Тогда я ей рассказал, в чём дело. Она смеялась тоненько-тоненько, так, что даже слёзы закапали. А потом почему-то обиделась: «Я думала, ты для меня стараешься быть аккуратнее». Прибежала тётя Нина: «Валерик, девочка больна, а ты её расстраиваешь!» Света считает, что, по её мнению, Жорик разыгрывал меня. На всякий случай я ботинки чищу до блеска каждый день. Надо всё-таки спросить у Володи Антонова, будут они проводить такой рейд или нет? Но ботинки — это с полбеды.

Мы передавали материал про Васеньку Меньшова — «Нищий у доски», как он отвечал Фёдору Яковлевичу. Васенька неделю зелёный ходил. Я думаю, если бы он мог, он бы всех нас отравил. Он и в рубку забраться может — напортить. Мы вызвали его на заседание радиокомитета, чтобы он перед магнитофоном сказал, как думает поступать дальше. Не пришёл. Правда, его в школе и не было в тот день.

Это был вторник. А накануне, в понедельник, в стенгазете был ответ «старику Базилю», кажется, это тоже против него. В общем, можно догадаться, что Васеньку сравнивают с доном Базилио из «Севильского цирюльника», который поёт арию о клевете. Я был в пионерской, когда Васенька влетел туда на второй перемене. Он что-то хотел нашептать в связи с этой заметкой Дагмаре. И она всех нас выгнала из пионерской комнаты. Потом пришла Анюта и удивилась: «Почему вы в коридоре?» И открыла своим ключом дверь. И сказала Дагмаре такое, что та взвилась. А нас пригласила в пионерскую, но был уже звонок.

Хотя Васенька не явился на вызов, мы стали обсуждать эту передачу сами. Написана она была интересно. Прочтена хорошо. И техники нас на этот раз не подвели. Слышимость во всех классах была отличная. Значит, отличная передача? Так нет. Поднимается Саша Кореньков и говорит:

— Зря мы давали «Нищего у доски». Ну, поднимите руки, кто никогда шпаргалкой не пользовался? Или, на худой конец, сам не подсказывал?
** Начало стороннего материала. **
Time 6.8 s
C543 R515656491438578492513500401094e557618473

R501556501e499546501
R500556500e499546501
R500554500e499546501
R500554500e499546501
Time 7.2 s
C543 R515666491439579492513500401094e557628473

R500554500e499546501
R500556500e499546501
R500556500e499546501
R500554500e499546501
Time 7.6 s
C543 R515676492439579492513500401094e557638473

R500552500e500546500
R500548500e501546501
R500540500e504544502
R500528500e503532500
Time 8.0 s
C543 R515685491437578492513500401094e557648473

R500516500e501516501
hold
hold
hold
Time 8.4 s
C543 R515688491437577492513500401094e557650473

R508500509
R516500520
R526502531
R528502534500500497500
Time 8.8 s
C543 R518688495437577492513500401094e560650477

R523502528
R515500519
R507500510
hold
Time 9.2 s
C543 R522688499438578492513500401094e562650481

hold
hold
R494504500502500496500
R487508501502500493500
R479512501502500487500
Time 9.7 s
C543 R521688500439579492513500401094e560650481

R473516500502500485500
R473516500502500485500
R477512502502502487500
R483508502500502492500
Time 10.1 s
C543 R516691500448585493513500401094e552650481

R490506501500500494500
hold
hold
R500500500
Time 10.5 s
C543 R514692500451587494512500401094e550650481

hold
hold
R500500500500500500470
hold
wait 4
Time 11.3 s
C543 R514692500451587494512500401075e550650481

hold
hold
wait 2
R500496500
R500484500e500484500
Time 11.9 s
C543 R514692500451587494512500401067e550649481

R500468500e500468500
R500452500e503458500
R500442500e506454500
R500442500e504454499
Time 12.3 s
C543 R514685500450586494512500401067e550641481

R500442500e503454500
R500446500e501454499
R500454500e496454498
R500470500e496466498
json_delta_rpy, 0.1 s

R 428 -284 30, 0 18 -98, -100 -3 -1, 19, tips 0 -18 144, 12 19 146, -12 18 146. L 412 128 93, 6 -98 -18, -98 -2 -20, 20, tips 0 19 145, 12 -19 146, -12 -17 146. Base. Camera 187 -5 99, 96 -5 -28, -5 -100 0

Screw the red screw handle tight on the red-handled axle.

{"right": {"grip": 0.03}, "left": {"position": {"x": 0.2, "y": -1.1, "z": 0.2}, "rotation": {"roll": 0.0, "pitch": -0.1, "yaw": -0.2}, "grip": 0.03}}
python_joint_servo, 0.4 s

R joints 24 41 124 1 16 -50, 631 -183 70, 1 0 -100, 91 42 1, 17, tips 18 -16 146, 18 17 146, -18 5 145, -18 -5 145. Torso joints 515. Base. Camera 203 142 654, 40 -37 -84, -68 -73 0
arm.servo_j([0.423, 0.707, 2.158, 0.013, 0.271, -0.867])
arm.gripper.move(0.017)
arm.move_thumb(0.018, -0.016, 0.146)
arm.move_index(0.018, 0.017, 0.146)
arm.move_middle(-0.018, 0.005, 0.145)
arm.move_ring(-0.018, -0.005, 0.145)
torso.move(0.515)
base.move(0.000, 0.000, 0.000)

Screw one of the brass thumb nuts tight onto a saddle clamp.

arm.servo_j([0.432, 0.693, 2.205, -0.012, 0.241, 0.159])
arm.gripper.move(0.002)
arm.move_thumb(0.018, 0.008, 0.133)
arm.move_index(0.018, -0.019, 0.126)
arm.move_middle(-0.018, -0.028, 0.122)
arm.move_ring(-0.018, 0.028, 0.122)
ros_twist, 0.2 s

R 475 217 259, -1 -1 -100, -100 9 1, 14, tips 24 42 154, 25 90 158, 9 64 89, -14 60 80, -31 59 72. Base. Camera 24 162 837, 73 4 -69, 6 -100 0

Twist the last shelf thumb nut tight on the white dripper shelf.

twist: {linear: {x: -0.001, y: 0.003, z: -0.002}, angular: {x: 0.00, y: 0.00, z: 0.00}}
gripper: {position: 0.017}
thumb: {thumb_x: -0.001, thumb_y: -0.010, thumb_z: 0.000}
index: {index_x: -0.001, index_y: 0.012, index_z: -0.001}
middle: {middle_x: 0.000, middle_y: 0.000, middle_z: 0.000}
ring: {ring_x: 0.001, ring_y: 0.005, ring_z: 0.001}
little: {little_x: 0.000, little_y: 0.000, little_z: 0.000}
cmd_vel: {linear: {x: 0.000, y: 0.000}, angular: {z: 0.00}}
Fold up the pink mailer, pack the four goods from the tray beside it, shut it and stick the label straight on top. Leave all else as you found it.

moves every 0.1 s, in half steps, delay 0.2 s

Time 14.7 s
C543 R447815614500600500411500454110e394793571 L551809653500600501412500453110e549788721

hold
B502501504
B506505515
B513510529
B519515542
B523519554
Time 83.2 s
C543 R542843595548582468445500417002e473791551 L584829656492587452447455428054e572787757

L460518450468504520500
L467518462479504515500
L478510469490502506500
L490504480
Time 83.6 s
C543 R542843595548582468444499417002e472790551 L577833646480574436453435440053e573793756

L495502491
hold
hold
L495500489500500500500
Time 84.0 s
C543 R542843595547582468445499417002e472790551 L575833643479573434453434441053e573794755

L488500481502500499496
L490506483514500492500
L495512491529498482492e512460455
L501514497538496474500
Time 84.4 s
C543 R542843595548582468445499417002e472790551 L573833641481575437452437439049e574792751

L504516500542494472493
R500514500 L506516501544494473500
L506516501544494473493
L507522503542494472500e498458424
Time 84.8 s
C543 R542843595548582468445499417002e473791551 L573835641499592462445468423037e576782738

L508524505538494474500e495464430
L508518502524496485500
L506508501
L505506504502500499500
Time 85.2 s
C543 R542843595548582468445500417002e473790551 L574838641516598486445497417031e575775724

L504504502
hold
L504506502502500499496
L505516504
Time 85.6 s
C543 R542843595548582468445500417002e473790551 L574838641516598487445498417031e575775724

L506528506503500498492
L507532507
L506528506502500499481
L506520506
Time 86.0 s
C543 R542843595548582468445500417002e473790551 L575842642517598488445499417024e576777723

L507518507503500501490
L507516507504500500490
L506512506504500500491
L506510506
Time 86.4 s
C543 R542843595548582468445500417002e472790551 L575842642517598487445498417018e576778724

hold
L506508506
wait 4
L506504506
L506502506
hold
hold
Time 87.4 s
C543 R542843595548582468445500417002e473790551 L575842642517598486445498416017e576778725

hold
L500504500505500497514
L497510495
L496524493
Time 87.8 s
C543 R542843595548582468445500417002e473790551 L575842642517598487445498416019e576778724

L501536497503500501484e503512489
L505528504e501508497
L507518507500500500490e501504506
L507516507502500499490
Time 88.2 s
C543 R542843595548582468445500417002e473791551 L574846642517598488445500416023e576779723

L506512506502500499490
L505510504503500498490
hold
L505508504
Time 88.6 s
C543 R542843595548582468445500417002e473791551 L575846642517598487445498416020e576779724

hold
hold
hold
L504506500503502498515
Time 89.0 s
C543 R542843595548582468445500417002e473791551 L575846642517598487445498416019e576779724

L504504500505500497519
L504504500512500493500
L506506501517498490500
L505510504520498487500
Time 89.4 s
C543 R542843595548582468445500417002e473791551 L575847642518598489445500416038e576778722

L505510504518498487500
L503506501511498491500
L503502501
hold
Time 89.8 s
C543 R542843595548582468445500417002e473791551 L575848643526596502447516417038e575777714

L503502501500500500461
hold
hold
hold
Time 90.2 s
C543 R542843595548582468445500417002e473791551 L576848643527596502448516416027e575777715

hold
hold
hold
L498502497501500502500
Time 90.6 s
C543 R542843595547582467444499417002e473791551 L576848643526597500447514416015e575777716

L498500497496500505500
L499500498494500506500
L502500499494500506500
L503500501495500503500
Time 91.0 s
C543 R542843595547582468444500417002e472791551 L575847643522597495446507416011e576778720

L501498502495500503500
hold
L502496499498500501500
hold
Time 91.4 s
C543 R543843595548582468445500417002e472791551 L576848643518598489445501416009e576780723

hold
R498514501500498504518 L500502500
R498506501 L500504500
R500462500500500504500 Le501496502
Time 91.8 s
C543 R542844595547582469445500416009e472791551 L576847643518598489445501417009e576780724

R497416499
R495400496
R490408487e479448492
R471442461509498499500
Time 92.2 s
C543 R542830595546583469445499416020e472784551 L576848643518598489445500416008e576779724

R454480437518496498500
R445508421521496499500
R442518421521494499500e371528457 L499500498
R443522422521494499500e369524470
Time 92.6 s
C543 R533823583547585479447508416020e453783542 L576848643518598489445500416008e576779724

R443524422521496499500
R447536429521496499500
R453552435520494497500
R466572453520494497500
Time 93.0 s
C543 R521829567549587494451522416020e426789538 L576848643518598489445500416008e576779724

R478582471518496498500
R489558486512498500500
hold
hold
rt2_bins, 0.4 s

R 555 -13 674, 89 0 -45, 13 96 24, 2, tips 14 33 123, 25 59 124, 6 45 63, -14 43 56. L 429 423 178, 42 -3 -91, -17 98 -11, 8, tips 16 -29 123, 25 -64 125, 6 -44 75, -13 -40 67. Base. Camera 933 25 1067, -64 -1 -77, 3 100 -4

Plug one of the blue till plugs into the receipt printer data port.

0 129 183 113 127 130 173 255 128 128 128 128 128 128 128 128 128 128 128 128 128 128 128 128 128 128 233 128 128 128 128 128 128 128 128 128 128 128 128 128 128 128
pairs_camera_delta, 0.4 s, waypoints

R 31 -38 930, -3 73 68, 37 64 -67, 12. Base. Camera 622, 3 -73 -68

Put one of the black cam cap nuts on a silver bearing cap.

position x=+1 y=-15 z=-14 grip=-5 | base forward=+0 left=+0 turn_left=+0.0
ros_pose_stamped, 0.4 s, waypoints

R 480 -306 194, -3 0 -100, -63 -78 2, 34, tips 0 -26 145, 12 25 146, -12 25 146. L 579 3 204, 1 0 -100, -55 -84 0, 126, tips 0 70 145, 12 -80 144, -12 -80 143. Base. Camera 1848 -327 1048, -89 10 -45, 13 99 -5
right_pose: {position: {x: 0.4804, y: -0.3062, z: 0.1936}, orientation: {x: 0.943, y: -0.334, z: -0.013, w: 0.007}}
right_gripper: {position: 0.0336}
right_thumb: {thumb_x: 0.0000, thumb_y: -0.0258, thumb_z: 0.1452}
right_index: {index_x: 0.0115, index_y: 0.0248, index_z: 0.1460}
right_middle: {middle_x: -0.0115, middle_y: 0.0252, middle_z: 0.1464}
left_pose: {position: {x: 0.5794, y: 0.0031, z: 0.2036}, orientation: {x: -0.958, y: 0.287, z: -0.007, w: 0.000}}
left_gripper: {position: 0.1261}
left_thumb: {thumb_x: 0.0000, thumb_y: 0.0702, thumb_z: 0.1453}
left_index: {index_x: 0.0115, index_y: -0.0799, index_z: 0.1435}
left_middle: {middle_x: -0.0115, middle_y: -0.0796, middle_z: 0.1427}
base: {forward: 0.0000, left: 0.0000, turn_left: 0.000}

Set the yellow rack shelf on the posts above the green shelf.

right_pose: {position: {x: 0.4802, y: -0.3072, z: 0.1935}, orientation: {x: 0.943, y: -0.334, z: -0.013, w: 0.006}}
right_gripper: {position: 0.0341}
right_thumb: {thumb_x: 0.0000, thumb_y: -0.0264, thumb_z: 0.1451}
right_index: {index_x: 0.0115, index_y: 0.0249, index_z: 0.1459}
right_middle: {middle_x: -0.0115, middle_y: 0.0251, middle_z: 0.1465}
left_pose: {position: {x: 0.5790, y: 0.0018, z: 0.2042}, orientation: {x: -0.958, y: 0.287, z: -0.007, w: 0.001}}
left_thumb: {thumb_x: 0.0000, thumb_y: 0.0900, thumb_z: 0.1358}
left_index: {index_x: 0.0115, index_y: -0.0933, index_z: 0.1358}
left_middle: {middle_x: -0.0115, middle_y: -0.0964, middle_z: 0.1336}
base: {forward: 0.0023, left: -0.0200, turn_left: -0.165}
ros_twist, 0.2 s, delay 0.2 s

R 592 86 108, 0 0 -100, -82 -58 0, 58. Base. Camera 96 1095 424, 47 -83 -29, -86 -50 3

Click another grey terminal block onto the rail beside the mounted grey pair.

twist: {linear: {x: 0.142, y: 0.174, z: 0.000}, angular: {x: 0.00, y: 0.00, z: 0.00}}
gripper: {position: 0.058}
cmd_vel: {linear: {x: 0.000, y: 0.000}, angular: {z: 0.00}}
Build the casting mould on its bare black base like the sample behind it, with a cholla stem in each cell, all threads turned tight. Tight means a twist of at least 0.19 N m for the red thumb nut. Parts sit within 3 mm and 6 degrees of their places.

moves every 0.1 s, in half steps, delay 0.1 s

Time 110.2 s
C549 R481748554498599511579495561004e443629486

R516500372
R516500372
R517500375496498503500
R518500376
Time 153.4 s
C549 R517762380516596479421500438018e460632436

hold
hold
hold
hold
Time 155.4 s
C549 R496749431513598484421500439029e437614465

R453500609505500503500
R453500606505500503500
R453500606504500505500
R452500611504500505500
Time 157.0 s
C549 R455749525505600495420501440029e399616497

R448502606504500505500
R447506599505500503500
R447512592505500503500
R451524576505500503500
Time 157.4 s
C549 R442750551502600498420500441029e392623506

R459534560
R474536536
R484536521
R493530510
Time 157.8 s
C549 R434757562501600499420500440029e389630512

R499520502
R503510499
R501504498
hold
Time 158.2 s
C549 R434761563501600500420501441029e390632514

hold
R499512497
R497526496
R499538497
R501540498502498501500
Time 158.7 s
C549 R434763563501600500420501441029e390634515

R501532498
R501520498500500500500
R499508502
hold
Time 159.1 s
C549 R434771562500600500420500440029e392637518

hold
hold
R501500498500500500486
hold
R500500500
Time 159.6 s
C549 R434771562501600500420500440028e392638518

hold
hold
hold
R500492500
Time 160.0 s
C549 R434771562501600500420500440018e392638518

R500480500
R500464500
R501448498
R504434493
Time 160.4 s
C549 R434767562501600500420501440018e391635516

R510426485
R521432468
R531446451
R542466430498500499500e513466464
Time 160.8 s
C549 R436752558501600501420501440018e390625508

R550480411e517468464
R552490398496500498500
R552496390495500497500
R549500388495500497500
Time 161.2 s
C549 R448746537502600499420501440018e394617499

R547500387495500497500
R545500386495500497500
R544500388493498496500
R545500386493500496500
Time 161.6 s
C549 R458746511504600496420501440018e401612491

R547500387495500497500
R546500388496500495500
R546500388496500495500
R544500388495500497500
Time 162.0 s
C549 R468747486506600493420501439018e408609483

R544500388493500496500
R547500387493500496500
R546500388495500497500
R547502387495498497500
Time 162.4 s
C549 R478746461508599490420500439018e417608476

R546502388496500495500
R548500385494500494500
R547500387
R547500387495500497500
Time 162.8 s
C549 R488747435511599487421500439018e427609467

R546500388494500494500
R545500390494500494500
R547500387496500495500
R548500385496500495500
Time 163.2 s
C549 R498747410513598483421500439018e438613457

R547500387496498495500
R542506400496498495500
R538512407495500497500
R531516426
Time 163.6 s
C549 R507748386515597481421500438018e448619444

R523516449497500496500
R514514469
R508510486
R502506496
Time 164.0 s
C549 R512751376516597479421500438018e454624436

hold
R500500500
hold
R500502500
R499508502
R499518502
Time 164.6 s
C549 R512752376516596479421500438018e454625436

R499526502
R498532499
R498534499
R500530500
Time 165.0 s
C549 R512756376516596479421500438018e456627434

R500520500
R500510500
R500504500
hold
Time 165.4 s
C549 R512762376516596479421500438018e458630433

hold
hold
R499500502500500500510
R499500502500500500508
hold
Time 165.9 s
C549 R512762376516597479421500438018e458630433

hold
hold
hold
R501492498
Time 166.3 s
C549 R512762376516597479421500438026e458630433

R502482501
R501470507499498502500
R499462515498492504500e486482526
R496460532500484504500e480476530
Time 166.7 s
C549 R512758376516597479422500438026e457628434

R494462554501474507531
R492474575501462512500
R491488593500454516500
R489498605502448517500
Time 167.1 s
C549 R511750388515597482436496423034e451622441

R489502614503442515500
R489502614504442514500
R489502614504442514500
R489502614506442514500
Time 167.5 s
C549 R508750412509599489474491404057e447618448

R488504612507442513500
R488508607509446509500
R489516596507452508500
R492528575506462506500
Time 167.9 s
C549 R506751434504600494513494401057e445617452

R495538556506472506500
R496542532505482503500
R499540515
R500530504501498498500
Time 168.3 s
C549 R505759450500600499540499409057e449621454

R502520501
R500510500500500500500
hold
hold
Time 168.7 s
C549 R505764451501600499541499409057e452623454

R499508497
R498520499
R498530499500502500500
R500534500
Никто не поднял руки. Мне стало страшно. Я-то не поднял руки потому, что не могу не подсказывать. Меня просто подмывает, когда кто-нибудь отвечает, высказаться. Бывает даже так, что учитель рассердится и говорит: «Ну, Серёгин, раз ты лучше всех знаешь, попробуй отвечай у доски». И выходишь к доске — и ничего, ни одной мысли. Ну, если ребята выручат, как же не воспользоваться. Ну, а почему Слава не поднял руки или Наташа? Не захотели или… В общем, точка-тире.

Мы все, конечно, знаем и от учителей, и от родителей, и из учебников, что нельзя подсказывать или списывать. И я сам знаю. А почему же так выходит? Вот и думаешь, думаешь над всякими разными вещами, так что другой раз даже урока не приготовишь. Тут посложнее, чем с ботинками.

Итак, меня вызывают на партбюро. Что-то будет!